Oleh Dr Asvi Warman Adam, ahli peneliti utama LIPI di Jakarta.
Dalam seminar PDRI yang diadakan Universitas Andalas di Padang 26 Juli 2006, Menteri Sekretaris Negara Yusril Ihza Mahendra mengatakan bahwa dirinya ditugasi oleh Presiden Susilo Bambang Yudhoyono untuk mengkaji tentang presiden-presiden Republik Indonesia. Hal itu tentu berkaitan pula dengan kewajiban yang harus dibayarkan oleh Mensesneg terhadap para (mantan) presiden tersebut.

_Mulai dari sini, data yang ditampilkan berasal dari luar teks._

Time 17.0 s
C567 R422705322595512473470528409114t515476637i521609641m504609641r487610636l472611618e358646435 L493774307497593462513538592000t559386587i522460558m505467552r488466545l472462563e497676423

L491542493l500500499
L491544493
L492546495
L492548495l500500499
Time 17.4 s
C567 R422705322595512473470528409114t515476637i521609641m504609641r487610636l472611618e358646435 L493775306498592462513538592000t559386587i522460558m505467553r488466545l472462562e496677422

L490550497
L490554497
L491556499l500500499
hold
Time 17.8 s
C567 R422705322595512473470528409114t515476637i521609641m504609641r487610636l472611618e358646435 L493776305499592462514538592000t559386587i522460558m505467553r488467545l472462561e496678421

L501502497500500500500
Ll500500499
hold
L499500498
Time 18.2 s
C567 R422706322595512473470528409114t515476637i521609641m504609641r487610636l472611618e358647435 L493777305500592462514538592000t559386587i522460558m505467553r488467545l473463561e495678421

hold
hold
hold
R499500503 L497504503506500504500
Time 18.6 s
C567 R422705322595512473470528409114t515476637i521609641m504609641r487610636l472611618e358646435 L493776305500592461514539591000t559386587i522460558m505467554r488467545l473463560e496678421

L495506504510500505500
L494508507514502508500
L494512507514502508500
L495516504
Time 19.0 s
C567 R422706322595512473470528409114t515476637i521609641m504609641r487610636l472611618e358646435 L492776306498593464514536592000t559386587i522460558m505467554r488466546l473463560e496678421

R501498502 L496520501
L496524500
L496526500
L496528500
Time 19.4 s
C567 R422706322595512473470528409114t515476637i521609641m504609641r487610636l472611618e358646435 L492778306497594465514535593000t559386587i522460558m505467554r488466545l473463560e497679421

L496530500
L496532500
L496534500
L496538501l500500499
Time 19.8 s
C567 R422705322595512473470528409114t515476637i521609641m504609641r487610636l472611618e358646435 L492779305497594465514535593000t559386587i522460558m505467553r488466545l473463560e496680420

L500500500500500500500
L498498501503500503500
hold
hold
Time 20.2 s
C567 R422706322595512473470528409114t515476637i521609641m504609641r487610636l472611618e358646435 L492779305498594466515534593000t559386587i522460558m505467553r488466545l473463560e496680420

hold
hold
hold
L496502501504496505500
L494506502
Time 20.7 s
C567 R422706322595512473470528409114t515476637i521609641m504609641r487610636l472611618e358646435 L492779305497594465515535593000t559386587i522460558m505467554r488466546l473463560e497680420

Selain dari pensiun, hak-hak lain seperti rumah, sebuah sumber menyebutkan, mantan presiden memperoleh rumah senilai Rp 20 miliar. Selain dari memiliki hak-hak materiil, status sebagai (mantan) presiden itu mempunyai implikasi dalam penulisan dan pengajaran sejarah. Sebab, ada tokoh-tokoh yang tidak disinggung dalam pendidikan sejarah di sekolah, padahal mereka seharusnya digolongkan sebagai presiden, yakni Sjafruddin Prawiranegara dan Assaat.
Selama ini terjadi kekeliruan sejarah pada tulisan yang disampaikan di berbagai media massa bahwa Susilo Bambang Yudhoyono (SBY) adalah presiden ke-6 RI (Republika Indonesia). Anggapan umum bahwa tokoh yang pernah menjadi presiden RI berturut-turut adalah Soekarno, Soeharto, Habibie, Abdurrahman Wahid, Megawati, dan kini SBY.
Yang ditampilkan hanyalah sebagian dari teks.